A magnitude 7.4 earthquake struck the entire island of Taiwan early Wednesday, causing building collapse in a southern city and spurring a tsunami that washed ashore on southern Japanese islands.
In the capital, Taipei, tiles fell from older buildings and within some newer office complexes. A five-story building in Hualien appeared heavily damaged, with its first floor destroyed, leaving the rest leaning at a 45-degree angle.
Authorities have suspended the Train service across the island of 23 million people, as was subway service in Taipei.
However, normalcy was quickly restored in the capital, with pupils heading to school and the morning commute appearing to be normal.
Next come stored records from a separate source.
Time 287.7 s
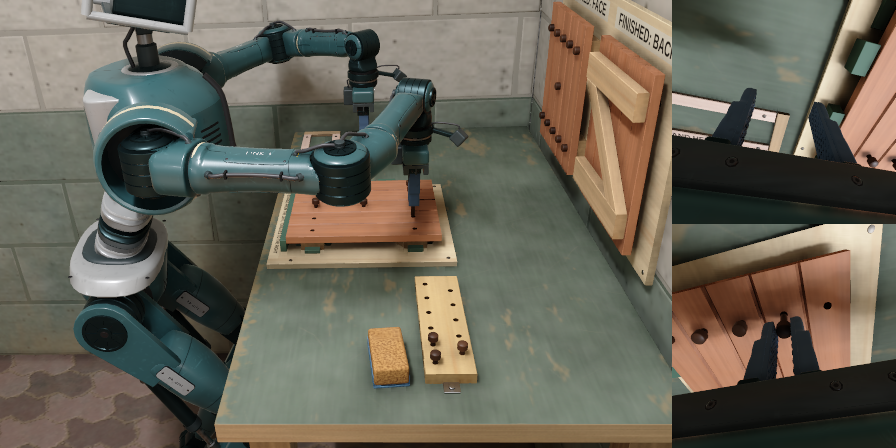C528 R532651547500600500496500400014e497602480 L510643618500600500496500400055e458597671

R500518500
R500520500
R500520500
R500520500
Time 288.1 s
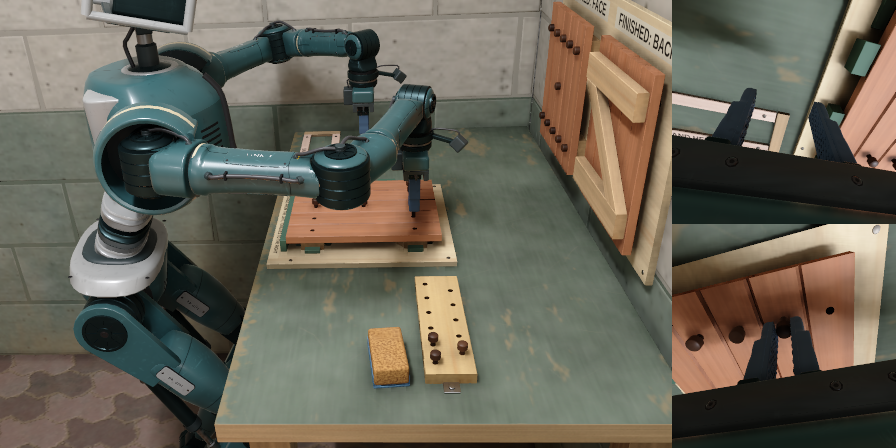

Taiwan’s earthquake monitoring agency gave the magnitude as 7.2 while the U.S. Geological Survey put it at 7.4. It struck at 7:58 a.m. about 18 kilometres south-southwest of Hualien.
Wu Chien-fu who heads Taiwan’s earthquake monitoring bureau said effects were detected as far away as Kinmen, a Taiwanese-controlled island off the coast of China.
Several reverberations were felt in Taipei in the hour after the initial quake.
A tsunami of up to 3 metres in the southern Japanese island group of Okinawa has been forecast by the Japan Meteorological Agency.
A wave of 30 centimetres was detected on the coast of Yonaguni island about 15 minutes after the quake happened. JAMA said waves may also hit Yaeyama islands and the coasts of Miyako.
The quake was believed to be the biggest in Taiwan since a temblor in 1999 caused extensive damage. Taiwan lies along the Pacific ‘Ring of Fire,’ the line of seismic faults encircling the Pacific Ocean where most of the world’s earthquake’s happen.